The inauguration of new members of Indonesian House of Representatives in Jakarta on 1 October 2014 / Photo: Liputan6

House of Indonesia quietly passed a law amendment to suppress criticism to politicians

A controversial and unpublished law amendment was passed by the House of Representatives of the Republic of Indonesia (DPR-RI) in the third week of February 2018.

DPR-RI silently passed the revision on the Law of Representative Assemblies, known as the MD3 law. If this amendment comes into effect, criticism of Indonesian politicians will be deterred and accountability of the politicians will not be questioned.

The amendment will allow representatives of the council to prosecute those who disparage members’ honour’, and stipulating that the investigation of the council members must be approved by Mahkamah Kehormatan Dewan (MKD, the House Ethics Council).

The amendments to the MD3 Law are still in the hands of the Indonesian President, Joko ‘Jokowi’ Widodo. In his post on Twitter on 21 Feb, Jokowi wrote, ” The draft of the MD3 Law is on my desk, but I have not signed it yet. I understand the unrest in society about this. We all want the quality of our democracy to increase, not to decrease.”
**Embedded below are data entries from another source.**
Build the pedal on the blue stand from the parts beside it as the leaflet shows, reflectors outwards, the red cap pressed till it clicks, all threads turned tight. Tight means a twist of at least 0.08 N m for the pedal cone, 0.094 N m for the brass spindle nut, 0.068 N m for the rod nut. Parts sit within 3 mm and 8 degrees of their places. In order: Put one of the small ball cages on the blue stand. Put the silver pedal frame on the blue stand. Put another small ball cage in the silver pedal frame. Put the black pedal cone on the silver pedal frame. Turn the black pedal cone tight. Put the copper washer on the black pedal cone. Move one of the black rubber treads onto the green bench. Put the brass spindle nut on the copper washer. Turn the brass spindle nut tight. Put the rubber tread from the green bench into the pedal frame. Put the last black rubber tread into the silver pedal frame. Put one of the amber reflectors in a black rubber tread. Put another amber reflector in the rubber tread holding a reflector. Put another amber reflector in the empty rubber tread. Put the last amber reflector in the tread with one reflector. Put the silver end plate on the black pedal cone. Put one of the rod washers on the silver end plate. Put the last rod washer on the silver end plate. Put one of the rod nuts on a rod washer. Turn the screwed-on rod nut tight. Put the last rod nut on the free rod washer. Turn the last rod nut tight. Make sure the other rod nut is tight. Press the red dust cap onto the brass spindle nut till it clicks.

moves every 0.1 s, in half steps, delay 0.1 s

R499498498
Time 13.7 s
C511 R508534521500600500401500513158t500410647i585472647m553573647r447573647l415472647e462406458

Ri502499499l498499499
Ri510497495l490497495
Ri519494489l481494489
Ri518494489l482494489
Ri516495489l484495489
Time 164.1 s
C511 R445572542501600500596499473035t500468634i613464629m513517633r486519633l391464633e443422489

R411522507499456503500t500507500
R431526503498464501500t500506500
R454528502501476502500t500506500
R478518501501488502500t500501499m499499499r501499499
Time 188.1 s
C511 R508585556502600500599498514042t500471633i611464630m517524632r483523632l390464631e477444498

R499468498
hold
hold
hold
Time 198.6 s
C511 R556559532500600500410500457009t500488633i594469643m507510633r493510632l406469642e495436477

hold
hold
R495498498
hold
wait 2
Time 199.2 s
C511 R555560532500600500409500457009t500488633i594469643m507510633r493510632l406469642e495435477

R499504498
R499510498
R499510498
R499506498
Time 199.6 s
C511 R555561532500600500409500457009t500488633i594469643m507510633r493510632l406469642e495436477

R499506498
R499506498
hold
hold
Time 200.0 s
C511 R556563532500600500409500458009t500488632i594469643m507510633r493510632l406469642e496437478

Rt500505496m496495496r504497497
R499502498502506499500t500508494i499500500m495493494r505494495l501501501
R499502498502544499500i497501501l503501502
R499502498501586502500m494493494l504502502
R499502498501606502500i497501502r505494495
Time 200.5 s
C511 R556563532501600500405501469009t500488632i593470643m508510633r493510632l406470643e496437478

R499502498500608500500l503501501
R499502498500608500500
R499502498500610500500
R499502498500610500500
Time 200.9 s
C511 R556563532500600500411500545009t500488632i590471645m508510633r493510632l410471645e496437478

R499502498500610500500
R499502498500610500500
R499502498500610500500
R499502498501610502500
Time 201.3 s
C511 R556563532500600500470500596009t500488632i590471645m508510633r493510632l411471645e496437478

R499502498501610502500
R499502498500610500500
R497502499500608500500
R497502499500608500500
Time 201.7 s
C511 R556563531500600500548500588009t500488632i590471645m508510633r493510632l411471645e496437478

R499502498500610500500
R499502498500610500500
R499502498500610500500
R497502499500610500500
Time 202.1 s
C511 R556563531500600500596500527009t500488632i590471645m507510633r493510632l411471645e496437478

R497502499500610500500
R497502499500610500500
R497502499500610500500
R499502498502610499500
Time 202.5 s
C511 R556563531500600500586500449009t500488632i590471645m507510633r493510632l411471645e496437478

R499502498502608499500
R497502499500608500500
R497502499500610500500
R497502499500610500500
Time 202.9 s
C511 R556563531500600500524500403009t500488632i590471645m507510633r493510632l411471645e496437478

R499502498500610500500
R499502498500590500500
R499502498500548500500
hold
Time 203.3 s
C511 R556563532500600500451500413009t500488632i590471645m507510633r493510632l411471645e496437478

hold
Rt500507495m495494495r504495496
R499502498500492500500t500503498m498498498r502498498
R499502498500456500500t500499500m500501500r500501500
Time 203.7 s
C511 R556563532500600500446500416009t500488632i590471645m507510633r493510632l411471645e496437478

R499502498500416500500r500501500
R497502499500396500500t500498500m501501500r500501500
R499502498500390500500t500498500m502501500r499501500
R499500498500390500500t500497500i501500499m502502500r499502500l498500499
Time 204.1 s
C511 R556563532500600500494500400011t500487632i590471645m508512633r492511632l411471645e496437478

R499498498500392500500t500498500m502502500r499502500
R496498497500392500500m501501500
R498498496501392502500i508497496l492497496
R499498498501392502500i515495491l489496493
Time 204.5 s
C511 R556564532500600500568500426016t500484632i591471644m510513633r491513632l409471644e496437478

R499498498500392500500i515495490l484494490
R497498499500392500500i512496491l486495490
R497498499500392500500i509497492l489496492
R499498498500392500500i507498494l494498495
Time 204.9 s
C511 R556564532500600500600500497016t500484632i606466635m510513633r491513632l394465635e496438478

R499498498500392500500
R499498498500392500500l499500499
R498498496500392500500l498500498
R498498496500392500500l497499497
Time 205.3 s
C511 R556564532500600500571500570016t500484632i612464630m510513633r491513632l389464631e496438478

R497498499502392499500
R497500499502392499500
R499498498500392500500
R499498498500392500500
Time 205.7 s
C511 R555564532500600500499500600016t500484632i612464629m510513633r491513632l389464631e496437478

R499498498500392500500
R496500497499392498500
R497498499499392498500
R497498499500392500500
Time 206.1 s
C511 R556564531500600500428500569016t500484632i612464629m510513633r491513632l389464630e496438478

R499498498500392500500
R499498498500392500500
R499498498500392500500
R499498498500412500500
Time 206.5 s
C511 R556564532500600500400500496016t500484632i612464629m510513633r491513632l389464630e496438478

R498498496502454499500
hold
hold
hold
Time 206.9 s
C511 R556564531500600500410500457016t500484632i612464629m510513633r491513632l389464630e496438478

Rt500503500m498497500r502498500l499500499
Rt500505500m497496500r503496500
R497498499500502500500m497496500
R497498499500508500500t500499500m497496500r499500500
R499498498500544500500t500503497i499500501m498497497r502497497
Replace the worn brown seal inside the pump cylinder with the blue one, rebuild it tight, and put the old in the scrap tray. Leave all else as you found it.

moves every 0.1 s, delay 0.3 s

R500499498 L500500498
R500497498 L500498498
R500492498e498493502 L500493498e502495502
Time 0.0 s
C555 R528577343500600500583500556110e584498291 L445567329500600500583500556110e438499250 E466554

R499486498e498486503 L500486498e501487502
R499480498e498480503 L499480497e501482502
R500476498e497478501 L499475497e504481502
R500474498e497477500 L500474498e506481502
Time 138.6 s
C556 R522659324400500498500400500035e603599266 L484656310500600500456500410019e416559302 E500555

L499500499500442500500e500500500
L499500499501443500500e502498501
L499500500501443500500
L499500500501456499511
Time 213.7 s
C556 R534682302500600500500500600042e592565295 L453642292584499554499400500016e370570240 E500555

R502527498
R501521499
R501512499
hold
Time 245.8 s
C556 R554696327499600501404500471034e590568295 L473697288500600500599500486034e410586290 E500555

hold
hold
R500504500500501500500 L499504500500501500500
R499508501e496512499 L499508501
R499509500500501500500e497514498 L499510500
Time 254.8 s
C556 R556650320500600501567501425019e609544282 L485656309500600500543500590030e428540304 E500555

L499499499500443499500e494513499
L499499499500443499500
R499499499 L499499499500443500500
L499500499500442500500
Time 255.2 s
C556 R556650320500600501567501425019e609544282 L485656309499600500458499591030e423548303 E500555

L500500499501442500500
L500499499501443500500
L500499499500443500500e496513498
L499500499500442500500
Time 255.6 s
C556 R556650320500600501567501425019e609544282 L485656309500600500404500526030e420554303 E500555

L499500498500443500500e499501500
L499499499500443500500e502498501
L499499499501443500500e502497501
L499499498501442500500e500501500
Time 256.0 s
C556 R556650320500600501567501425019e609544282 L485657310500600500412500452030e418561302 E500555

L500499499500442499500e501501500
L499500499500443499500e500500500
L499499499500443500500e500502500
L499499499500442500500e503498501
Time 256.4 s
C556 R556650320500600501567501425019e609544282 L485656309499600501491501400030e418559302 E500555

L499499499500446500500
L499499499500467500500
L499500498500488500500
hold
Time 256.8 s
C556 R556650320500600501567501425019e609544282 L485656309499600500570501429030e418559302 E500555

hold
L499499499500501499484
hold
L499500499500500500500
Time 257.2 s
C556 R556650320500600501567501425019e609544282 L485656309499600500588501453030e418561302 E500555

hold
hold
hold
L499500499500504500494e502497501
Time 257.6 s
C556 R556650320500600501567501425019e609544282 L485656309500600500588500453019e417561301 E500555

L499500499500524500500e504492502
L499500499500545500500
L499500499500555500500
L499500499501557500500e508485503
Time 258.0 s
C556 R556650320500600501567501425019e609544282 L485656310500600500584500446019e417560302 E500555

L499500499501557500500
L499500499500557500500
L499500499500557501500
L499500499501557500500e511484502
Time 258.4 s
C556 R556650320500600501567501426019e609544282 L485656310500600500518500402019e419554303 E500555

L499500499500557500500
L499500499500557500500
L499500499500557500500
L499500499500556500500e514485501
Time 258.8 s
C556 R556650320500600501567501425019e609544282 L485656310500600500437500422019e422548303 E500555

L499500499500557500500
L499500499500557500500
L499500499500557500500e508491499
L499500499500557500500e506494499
Allegedly, the main target of this amendment is the Corruption Eradication Commission (Komisi Pemberantasan Korupsi or KPK).

The amendment was supported by eight political parties, including the Democratic Party of Struggle (PDI-P), which is the party of President Jokowi. Members of PDI-P have been openly pushing for a fast process for MD3 for months. Voice of America last month reported that PDIP could not be reached for comment.

The United Development Party (PPP) and the Democratic National Party (NasDem) protested the proposal with a walkout, but they were outvoted.

Andreas Harsono, senior researcher with Human Rights Watch (HRW) in Jakarta stated that the Indonesian House of Representatives is one of the most unreliable state institutions; passing such a repressive law would create more problems in Indonesia.

An online petition against the amendment, from the Indonesian Corruption Watch and the Association for Elections and Democracy, has collected more than 170,000 signatures, but this amendment may only be undone by the Constitutional Court’s decision.

The Forum on Law and Constitutional Studies (FKHK) has also petitioned against the MD3 Act to the Constitutional Court, arguing that articles such as forced summoning of citizens are inconsistent with the Indonesian Constitution.

John Sulaiman, a defense lecturer at the University of General Achmad Yani said, “The main way to oppose this action is through the Constitutional Court, but I am not sure how much the Constitutional Court is willing to stop this, because this law has wide support among all parties.”

“In addition, we will enter the election year and they may not want to disrupt the situation,” he added.

Sulaiman also said, the House of Representatives has been increasingly agitated because of pressure from the KPK, which made a major achievement last year, by arresting the corrupt DPR Chairman Setya Novanto (he was involved in at least eight different cases) into the KPK.

“It is difficult to say who will be the exact target,” said Sulaiman, although the KPK looks like a major opponent. “This law is very ambiguous, with a typical Indonesian style.”

Ian Wilson, a political researcher at Murdoch University in Australia commented, “The MD3 Act is quite remarkable in terms of granting powers to the House of Representatives, comparable to – and even beyond – the judiciary; sort of a parallel system.”

“The justification given that this is meant to protect the parliament’s good name from inappropriate humiliation is extremely unreasonable in the current political climate, and will undoubtedly increase public perception of the House as an institution of self-interest,” Wilson said.

Sindonews reported, Sufmi Dasco Ahmad, the Chairman of the House Ethics Council (MKD) gave one example of a statement that can be snared with one of the articles in the amendment. Article 122 establishes that MKD may take legal steps and/or other measures against individuals, groups of persons, or legal entities that undermine the honor of the council and members of the People’s Legislative Assembly.

“Someone once said that all the House of Representatives members are robbers, thieves, while in fact not all of them; that’s what we think is weakening the House respectability.” said Dasco Ahmad, adding that constructive criticism is not to be snared with the article.

“If it’s a constructive criticism then it’s alright,” said the politician from the Gerindra Party.

He admitted that at present many people criticize the House. “The scientific criticism is nothing, we think it’s a process of democracy, we have never reported them, despite that with Article 119 (article in the old MD3 Act) it is enough for MKD to do it,” he added.

Indonesian journalists also expressed disappointment over the amendment, which would further reduce their already restricted press freedom.

Abdul Manan, chairman of the Alliance of Independent Journalists said, “The subjective nature of the composition of the words can make journalists easily trapped while doing their work, and the law can be another tool to suppress or intimidate the press.”